Coen Bros to Remake Wayne’s True Grit

Posted by Lauren Parle on Mar 24th, 2009 and filed under Movie News. You can follow any responses to this entry through the RSS 2.0. You can leave a response or trackback to this entry

The Coen brothers plan to remake True Grit, the iconic Western film that won John Wayne an Oscar in 1969.

The Paramount version will be more faithful to the Charles Portis book than the original flick was, as reported in Variety.

Portis’ novel tells the story of a 14-year-old girl who, with the help of an aging US marshal and another lawman, finds her father’s killer while in dangerous Indian territory.

Unlike the 1969 original, the remake of True Grit will tell the story from the girl’s point of view.

True Grit will be the first period film for the Coen brothers, in which they will reunite with Scott Rudin, who they worked with on the Oscar-winning No Country for Old Men.
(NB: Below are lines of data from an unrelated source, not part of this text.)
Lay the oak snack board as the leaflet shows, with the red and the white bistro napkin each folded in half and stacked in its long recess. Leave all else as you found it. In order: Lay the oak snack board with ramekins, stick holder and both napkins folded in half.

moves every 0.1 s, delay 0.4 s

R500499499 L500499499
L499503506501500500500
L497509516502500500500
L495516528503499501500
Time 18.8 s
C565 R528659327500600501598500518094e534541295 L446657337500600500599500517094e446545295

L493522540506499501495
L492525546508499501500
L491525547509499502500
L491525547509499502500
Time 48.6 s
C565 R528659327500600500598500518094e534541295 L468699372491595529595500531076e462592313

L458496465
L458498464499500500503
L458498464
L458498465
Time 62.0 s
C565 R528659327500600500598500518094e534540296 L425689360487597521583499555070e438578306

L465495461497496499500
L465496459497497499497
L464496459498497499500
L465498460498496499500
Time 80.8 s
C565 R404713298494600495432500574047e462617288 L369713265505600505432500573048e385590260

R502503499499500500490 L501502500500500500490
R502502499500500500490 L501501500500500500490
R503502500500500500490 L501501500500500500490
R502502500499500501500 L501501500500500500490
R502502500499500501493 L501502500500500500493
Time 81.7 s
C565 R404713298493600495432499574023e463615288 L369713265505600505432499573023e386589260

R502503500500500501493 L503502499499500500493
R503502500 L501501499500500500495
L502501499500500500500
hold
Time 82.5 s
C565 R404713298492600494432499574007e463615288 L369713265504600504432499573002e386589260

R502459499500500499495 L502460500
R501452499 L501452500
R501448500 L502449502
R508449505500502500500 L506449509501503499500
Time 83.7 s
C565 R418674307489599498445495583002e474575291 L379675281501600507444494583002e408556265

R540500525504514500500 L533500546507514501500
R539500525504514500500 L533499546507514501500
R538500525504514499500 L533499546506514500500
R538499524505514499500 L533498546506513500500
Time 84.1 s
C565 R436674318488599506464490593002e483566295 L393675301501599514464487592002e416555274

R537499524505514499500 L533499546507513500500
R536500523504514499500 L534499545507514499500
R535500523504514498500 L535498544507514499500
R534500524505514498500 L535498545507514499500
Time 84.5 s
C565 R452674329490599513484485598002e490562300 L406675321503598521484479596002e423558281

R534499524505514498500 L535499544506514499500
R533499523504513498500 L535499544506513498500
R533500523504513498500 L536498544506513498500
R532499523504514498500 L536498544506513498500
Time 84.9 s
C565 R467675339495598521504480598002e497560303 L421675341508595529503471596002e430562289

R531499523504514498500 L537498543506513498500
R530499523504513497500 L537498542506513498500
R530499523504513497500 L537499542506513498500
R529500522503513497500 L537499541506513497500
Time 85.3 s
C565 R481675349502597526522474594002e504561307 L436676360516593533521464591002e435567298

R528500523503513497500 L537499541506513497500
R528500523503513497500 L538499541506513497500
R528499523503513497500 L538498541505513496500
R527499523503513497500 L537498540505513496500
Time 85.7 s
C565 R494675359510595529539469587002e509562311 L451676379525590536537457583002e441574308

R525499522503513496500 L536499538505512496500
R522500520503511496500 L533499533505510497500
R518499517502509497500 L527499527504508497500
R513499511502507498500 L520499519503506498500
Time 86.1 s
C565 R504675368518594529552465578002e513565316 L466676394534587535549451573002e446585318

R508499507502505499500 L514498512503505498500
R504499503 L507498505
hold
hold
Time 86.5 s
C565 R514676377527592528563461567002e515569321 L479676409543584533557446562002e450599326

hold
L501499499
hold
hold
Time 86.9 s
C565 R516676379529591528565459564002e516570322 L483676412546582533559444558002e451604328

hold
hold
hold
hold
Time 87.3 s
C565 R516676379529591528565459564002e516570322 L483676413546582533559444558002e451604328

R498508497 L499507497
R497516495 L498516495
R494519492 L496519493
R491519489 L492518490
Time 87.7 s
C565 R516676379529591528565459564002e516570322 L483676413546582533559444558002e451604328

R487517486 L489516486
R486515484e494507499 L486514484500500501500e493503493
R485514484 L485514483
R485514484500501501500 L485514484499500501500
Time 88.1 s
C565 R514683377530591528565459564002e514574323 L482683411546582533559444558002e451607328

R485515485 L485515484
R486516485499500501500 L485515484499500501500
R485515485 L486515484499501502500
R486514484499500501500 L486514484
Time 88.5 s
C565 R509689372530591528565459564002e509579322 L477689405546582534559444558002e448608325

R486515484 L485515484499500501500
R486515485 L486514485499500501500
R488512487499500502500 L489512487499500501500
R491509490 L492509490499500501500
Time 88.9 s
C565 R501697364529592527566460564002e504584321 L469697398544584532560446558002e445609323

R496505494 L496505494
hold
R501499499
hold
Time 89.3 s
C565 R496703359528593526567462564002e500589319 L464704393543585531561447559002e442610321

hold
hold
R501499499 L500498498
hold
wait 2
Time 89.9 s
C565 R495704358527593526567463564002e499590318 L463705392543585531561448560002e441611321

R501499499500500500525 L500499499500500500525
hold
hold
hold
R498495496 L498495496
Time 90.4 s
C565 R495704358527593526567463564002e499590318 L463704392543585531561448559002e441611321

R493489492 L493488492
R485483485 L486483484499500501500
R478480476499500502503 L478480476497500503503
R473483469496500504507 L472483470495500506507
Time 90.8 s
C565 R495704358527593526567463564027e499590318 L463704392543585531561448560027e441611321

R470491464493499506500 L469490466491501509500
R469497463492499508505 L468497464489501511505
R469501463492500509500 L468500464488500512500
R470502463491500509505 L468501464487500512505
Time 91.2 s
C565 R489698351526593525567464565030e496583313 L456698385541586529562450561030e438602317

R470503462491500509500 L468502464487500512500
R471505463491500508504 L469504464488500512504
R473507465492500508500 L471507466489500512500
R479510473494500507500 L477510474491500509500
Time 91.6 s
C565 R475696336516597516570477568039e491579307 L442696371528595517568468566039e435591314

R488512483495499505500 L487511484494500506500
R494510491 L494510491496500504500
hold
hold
No production date has been set so far.

The original True Grit lead to two sequels: Rooster Cogburn in 1975 where Wayne continued his role as the US marshal, and A Further Adventure, the TV-friendly follow up of 1978.

Joel and Ethan Coen have just completed their latest work, the black comedy A Serious Man, and are planning to schedule the making of True Grit in before their next planned novel adaptation: The Yiddish Policeman’s Union, a novel by Michael Chabon.